Unlike previous administrations, which had a clear agenda before being elected, Israel is facing an administration with an undefined policy on Middle Eastern affairs. Israel’s conduct will be significant in determining the Trump administration’s policy.
Israel and the US have a solid basis of shared values and interests. There is no alternative to the US as the most important world power supporting Israel. Neither Russia nor China help Israel’s security with billions of dollars or supply modern arms systems to reinforce the IDF. Nor are they the ones that veto anti-Israel resolutions at the Security Council.
Although foreign policy was not a significant factor in the elections, Trump voiced a pro-Israel position despite problematic comments he had made in the past. Israel has an opportunity to turn over a new leaf, influence the policy—and be an integral part of it. When the prime minister is invited to the White House, he should reach understandings with the president on six important points which will serve as the basis for restoring the special relations and strengthening the strategic alliance between the two countries.

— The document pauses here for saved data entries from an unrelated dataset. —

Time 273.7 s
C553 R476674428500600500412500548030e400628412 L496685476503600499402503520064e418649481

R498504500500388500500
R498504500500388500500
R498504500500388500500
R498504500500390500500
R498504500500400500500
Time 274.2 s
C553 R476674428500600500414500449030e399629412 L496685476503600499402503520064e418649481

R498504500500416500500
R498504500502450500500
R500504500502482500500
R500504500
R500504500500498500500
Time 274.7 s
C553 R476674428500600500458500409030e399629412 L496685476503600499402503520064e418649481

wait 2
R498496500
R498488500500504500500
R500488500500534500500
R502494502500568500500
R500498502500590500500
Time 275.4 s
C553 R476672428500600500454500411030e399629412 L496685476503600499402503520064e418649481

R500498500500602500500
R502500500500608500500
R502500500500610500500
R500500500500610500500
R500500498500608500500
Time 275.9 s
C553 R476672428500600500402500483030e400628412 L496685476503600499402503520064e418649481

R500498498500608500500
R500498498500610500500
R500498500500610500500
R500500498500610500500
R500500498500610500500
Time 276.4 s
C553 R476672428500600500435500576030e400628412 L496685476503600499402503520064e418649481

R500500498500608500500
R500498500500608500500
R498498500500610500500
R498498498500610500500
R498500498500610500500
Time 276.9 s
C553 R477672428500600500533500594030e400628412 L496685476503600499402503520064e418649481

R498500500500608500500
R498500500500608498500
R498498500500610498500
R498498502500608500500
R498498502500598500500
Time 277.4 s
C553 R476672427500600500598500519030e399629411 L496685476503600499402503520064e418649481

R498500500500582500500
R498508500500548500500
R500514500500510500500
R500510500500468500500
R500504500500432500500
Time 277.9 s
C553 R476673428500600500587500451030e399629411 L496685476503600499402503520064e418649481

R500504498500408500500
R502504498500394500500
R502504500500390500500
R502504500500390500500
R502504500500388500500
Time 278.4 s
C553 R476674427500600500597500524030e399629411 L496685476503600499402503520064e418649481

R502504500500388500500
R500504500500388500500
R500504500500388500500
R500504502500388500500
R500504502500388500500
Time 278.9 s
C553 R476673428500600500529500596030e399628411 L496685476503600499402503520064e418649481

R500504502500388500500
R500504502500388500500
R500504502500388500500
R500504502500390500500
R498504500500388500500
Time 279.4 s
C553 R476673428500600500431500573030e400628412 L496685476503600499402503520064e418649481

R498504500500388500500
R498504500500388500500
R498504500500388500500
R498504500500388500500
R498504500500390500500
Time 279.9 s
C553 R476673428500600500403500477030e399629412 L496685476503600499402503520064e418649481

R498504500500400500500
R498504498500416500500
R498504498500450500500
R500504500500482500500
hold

First of all, the trust that was lost during the Obama era must be restored: The leaders should present their top interests and red lines to each other. It’s important that they agree not to surprise each other. Renewing the relationship between the president and prime minister is extremely important.
Secondly, it should be noted that the US pursued a foreign policy that negatively affected its relations with its allies in the region. Not just Israel, but also Egypt, Saudi Arabia and Turkey want to see a different policy. Israel’s good relations with Egypt and Jordan, its common interests with Saudi Arabia and a renewal of its relations with Turkey could serve as a basis for a strong alliance which will better deal with the challenges.
The third point has to do with the crisis in Syria. The 500,000 people who have died, the 2 million who have been injured and the 10 million refugees are a moral stain on the Western world. We must examine how the US and its allies shape a different strategy vis-à-vis the Russians and the Iranians who support the murderous Assad regime.
The fourth point is Iran, the most significant threat to Israel in the long run. The nuclear agreement is an established fact, and in the short run its risks are low compared to other alternatives. It is unlikely that the Trump administration will cancel it. Nonetheless, this is a problematic agreement in the long run, when the Iranians receive legitimacy for a wide, advanced nuclear program and are at point-blank range from a bomb. The Israelis and Americans should agree on the principle that a regime calling for Israel’s destruction will not receive legitimacy for a wide nuclear program, as the agreement gives Iran in another decade. We must restore full intelligence coordination to uncover Iranian violations and reach an agreement that the US will give Israel all the operational abilities to act, if all other alternatives are exhausted.
The fifth point is the peace process. The change of president is an opportunity to look into new paradigms for agreements combining the Arab world. New ideas which will preserve the two-state idea as possible but will recognize the impossibility of reaching a permanent agreement at this time. Renewing the understandings according to the George W. Bush letter from 2004, which US President Barack Obama and Prime Minister Benjamin Netanyahu ignored, is a first step. Building in Jerusalem’s Jewish neighborhoods cannot be seen as equal to building in areas that will not be part of Israel. Such an agreement will significantly reduce the tension around the settlement issue, which has poisoned the relations.
Finally, Israel’s security, as a fundamental part of the relations, should be validated and reinforced: the multi-year aid, maintaining the relative advantage in weapon systems, supporting missile defense programs and the agreements on the special strategy abilities attributed to Israel will all strengthen the special relations between the two countries and serve as a basis for diplomatic breakthroughs.
Major-General (res.) Amos Yadlin is the director of Tel Aviv University’s Institute for National Security Studies (INSS) and served as head of the IDF's Military Intelligence Directorate.